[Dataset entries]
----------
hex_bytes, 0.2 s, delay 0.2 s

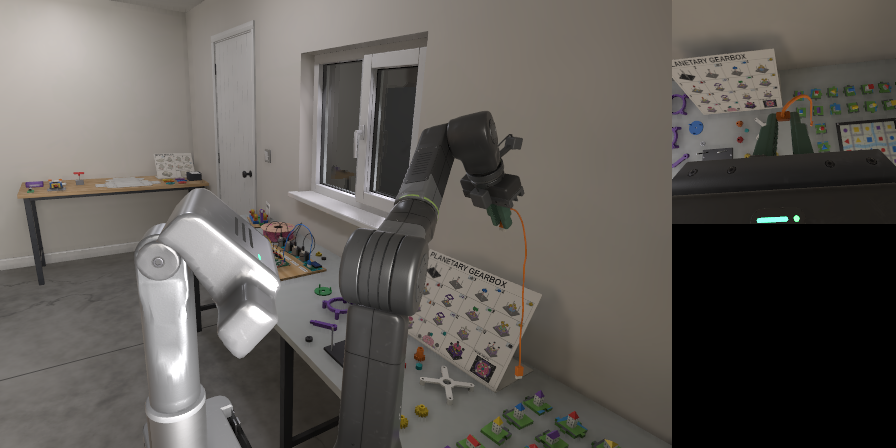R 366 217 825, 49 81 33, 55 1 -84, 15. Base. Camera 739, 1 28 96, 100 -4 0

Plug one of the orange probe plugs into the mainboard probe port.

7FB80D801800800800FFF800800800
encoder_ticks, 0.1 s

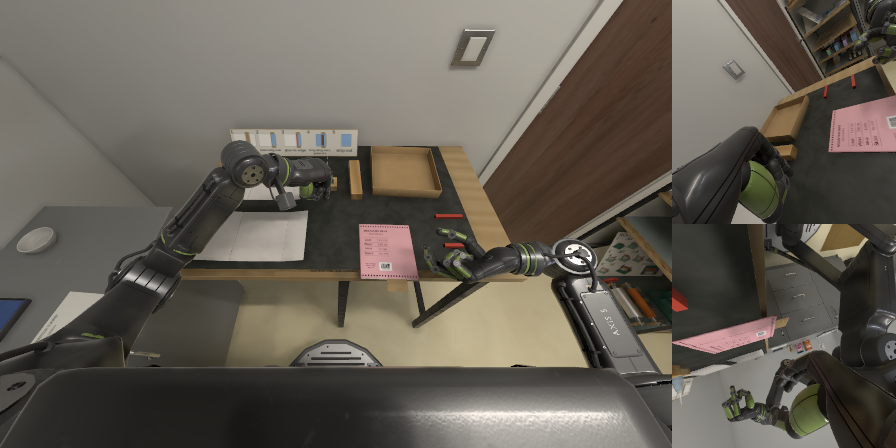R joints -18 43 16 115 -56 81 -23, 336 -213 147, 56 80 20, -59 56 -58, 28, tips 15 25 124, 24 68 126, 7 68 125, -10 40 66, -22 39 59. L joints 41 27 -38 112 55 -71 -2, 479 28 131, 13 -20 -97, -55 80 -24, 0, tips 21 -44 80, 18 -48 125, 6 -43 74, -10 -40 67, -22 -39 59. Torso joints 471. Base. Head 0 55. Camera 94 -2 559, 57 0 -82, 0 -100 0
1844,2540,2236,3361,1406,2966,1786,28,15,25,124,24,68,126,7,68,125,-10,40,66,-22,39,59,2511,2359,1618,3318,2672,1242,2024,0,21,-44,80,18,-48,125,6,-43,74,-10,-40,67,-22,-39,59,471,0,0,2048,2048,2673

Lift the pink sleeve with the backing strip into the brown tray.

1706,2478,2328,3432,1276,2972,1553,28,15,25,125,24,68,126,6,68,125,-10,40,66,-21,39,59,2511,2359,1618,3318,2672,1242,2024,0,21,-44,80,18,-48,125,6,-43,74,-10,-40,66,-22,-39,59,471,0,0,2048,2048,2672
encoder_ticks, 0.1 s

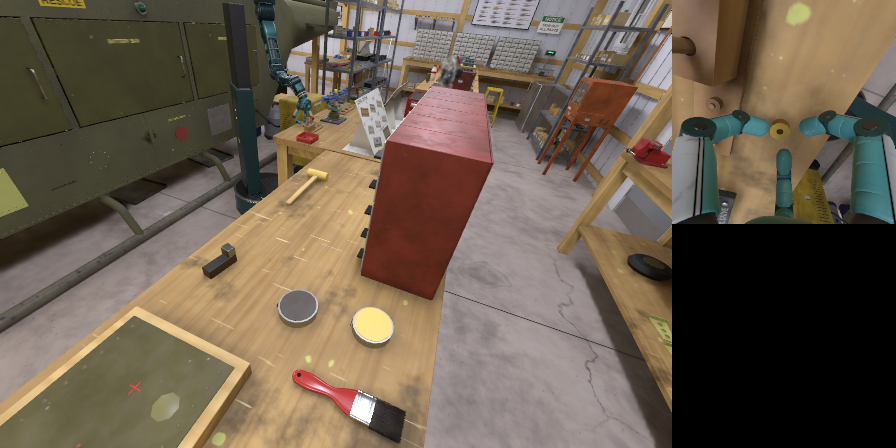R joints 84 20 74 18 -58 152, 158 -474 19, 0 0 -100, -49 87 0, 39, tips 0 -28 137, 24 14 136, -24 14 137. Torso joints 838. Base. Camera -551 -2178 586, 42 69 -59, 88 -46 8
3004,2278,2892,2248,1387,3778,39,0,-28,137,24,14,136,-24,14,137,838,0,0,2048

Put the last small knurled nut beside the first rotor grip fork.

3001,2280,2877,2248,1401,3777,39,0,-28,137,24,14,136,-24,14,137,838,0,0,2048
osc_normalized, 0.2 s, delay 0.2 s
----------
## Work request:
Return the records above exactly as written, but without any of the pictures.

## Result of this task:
hex_bytes, 0.2 s, delay 0.2 s

R 366 217 825, 49 81 33, 55 1 -84, 15. Base. Camera 739, 1 28 96, 100 -4 0

Plug one of the orange probe plugs into the mainboard probe port.

7FB80D801800800800FFF800800800
encoder_ticks, 0.1 s

R joints -18 43 16 115 -56 81 -23, 336 -213 147, 56 80 20, -59 56 -58, 28, tips 15 25 124, 24 68 126, 7 68 125, -10 40 66, -22 39 59. L joints 41 27 -38 112 55 -71 -2, 479 28 131, 13 -20 -97, -55 80 -24, 0, tips 21 -44 80, 18 -48 125, 6 -43 74, -10 -40 67, -22 -39 59. Torso joints 471. Base. Head 0 55. Camera 94 -2 559, 57 0 -82, 0 -100 0
1844,2540,2236,3361,1406,2966,1786,28,15,25,124,24,68,126,7,68,125,-10,40,66,-22,39,59,2511,2359,1618,3318,2672,1242,2024,0,21,-44,80,18,-48,125,6,-43,74,-10,-40,67,-22,-39,59,471,0,0,2048,2048,2673

Lift the pink sleeve with the backing strip into the brown tray.

1706,2478,2328,3432,1276,2972,1553,28,15,25,125,24,68,126,6,68,125,-10,40,66,-21,39,59,2511,2359,1618,3318,2672,1242,2024,0,21,-44,80,18,-48,125,6,-43,74,-10,-40,66,-22,-39,59,471,0,0,2048,2048,2672
encoder_ticks, 0.1 s

R joints 84 20 74 18 -58 152, 158 -474 19, 0 0 -100, -49 87 0, 39, tips 0 -28 137, 24 14 136, -24 14 137. Torso joints 838. Base. Camera -551 -2178 586, 42 69 -59, 88 -46 8
3004,2278,2892,2248,1387,3778,39,0,-28,137,24,14,136,-24,14,137,838,0,0,2048

Put the last small knurled nut beside the first rotor grip fork.

3001,2280,2877,2248,1401,3777,39,0,-28,137,24,14,136,-24,14,137,838,0,0,2048
osc_normalized, 0.2 s, delay 0.2 s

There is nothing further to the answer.